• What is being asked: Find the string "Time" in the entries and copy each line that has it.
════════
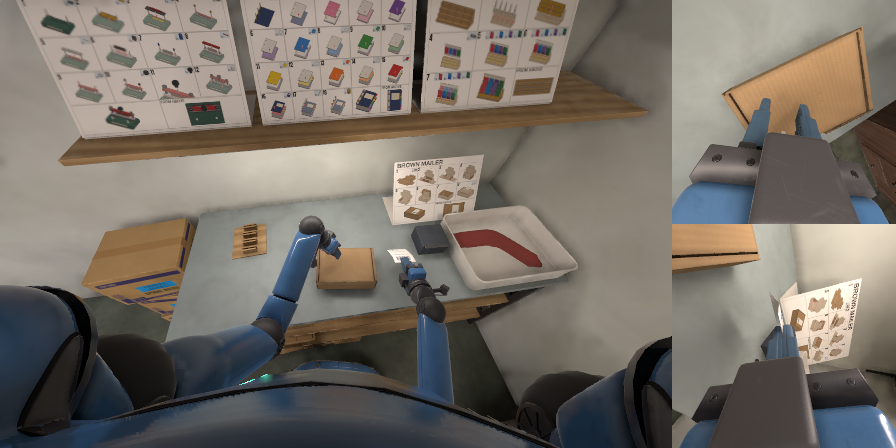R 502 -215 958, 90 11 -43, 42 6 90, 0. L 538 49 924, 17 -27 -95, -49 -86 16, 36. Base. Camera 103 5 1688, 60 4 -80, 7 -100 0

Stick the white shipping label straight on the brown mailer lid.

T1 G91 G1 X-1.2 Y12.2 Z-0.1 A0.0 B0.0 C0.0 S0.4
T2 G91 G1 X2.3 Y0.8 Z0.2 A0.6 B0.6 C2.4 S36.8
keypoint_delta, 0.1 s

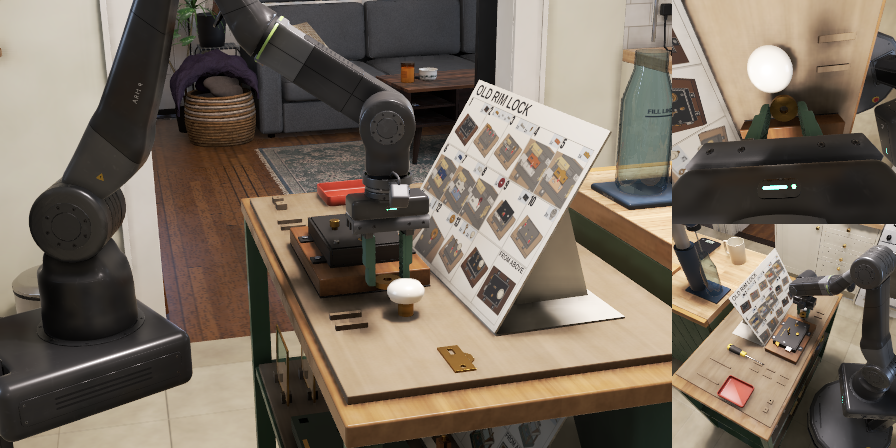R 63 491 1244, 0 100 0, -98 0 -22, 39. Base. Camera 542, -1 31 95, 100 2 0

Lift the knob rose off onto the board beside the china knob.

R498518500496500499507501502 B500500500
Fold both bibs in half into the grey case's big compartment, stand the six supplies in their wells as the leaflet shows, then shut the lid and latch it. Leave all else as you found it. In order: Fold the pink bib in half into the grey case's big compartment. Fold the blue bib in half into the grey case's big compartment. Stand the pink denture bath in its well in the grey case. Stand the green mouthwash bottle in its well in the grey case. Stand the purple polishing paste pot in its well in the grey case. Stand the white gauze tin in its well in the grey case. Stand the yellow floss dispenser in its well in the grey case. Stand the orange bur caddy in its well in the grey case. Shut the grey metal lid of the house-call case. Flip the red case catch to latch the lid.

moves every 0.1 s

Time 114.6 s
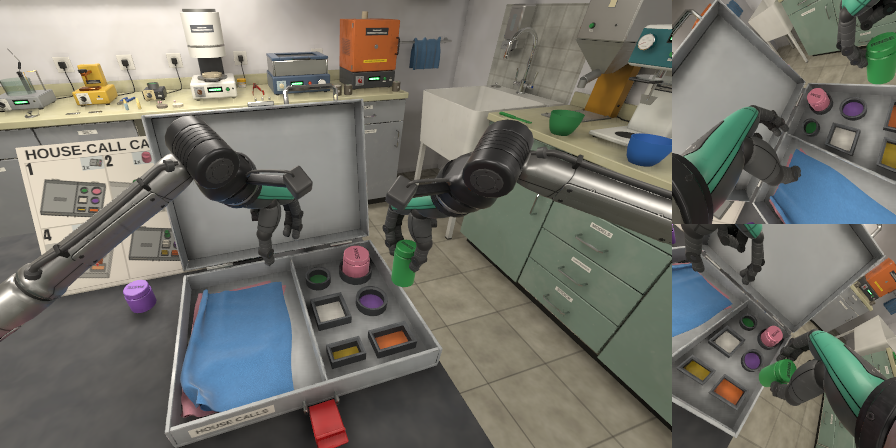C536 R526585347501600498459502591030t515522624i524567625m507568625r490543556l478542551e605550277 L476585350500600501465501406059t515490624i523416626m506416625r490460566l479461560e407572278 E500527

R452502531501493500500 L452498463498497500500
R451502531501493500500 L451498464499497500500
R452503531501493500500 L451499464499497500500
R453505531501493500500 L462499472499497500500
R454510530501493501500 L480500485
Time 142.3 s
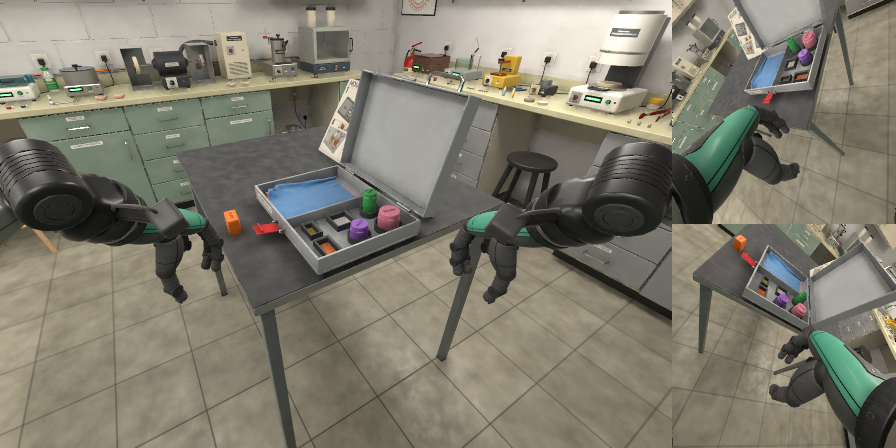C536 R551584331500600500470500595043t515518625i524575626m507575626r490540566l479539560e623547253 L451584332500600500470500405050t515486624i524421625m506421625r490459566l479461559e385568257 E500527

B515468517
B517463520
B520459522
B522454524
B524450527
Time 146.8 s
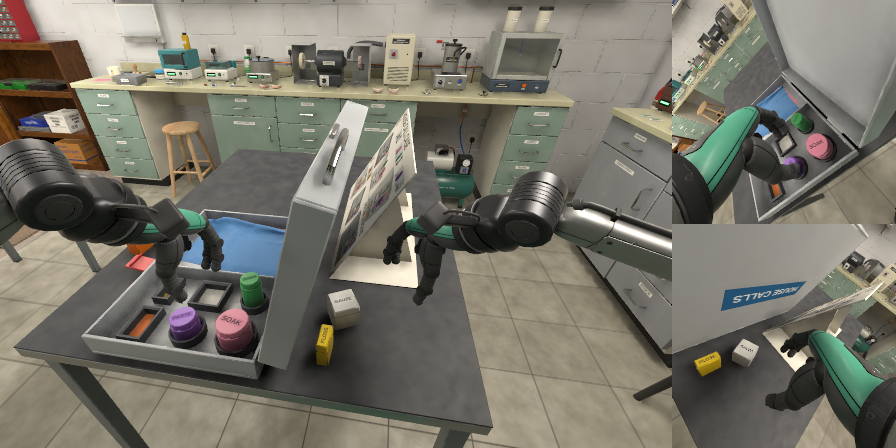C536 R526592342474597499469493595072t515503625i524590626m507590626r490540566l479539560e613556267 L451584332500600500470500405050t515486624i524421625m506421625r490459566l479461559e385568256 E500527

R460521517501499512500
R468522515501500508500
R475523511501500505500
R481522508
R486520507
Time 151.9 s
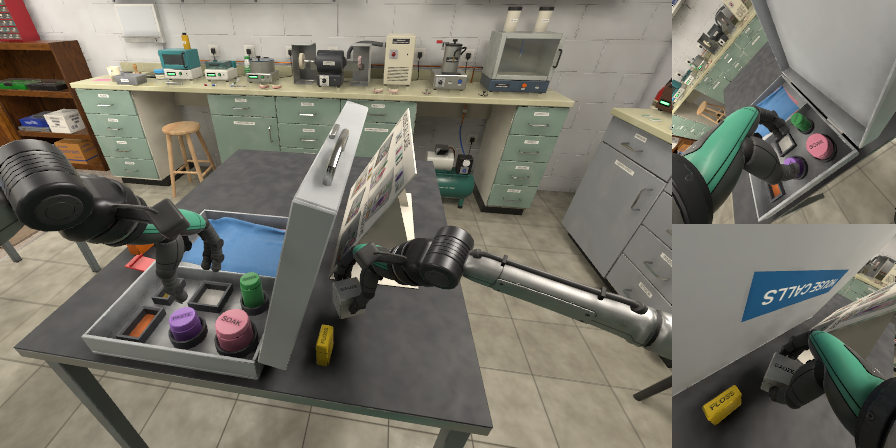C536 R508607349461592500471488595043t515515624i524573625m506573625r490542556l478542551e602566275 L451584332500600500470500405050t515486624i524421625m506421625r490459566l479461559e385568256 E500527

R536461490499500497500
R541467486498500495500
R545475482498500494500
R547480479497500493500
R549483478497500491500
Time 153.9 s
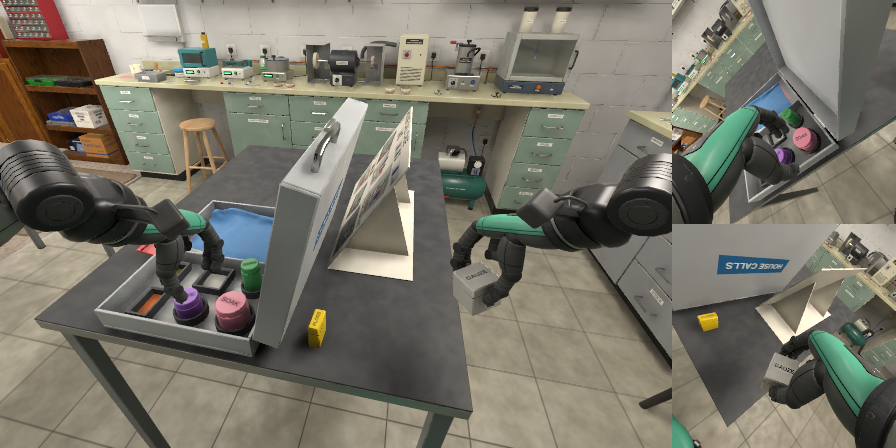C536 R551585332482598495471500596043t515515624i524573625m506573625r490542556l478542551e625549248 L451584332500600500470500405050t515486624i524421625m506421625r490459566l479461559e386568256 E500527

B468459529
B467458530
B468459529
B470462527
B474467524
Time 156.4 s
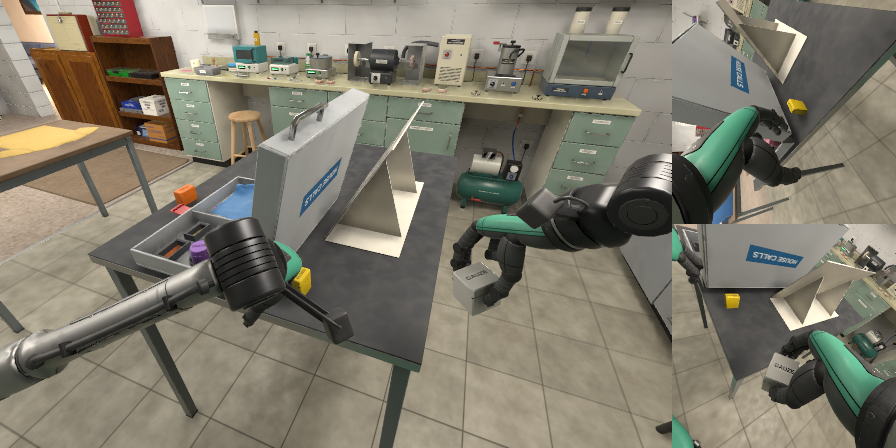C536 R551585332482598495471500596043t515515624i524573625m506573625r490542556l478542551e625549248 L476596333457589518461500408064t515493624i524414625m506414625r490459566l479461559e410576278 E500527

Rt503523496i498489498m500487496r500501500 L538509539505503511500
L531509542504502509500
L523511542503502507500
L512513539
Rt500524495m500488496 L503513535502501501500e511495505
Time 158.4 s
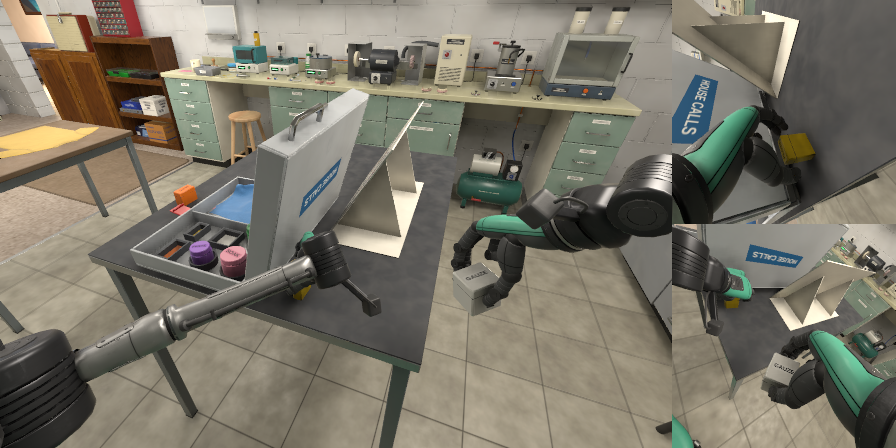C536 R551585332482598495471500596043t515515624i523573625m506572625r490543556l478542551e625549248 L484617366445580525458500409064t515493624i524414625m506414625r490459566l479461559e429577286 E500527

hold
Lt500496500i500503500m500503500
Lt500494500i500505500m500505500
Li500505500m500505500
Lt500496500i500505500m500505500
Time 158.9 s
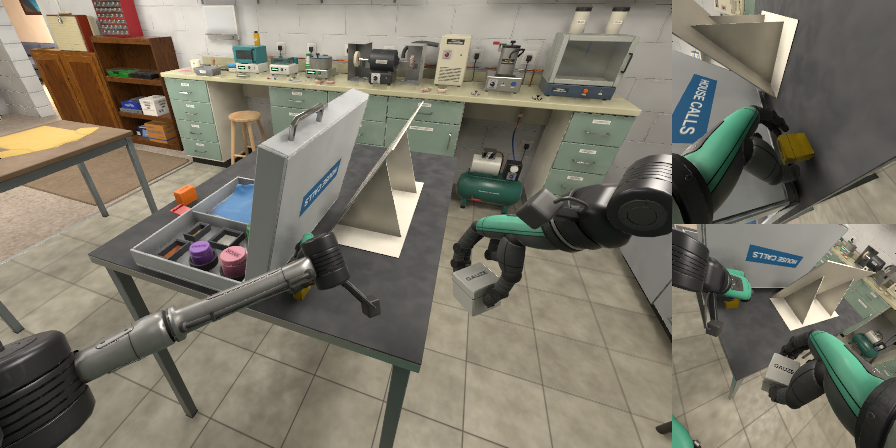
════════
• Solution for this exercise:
Time 114.6 s
Time 142.3 s
Time 146.8 s
Time 151.9 s
Time 153.9 s
Time 156.4 s
Time 158.4 s
Time 158.9 s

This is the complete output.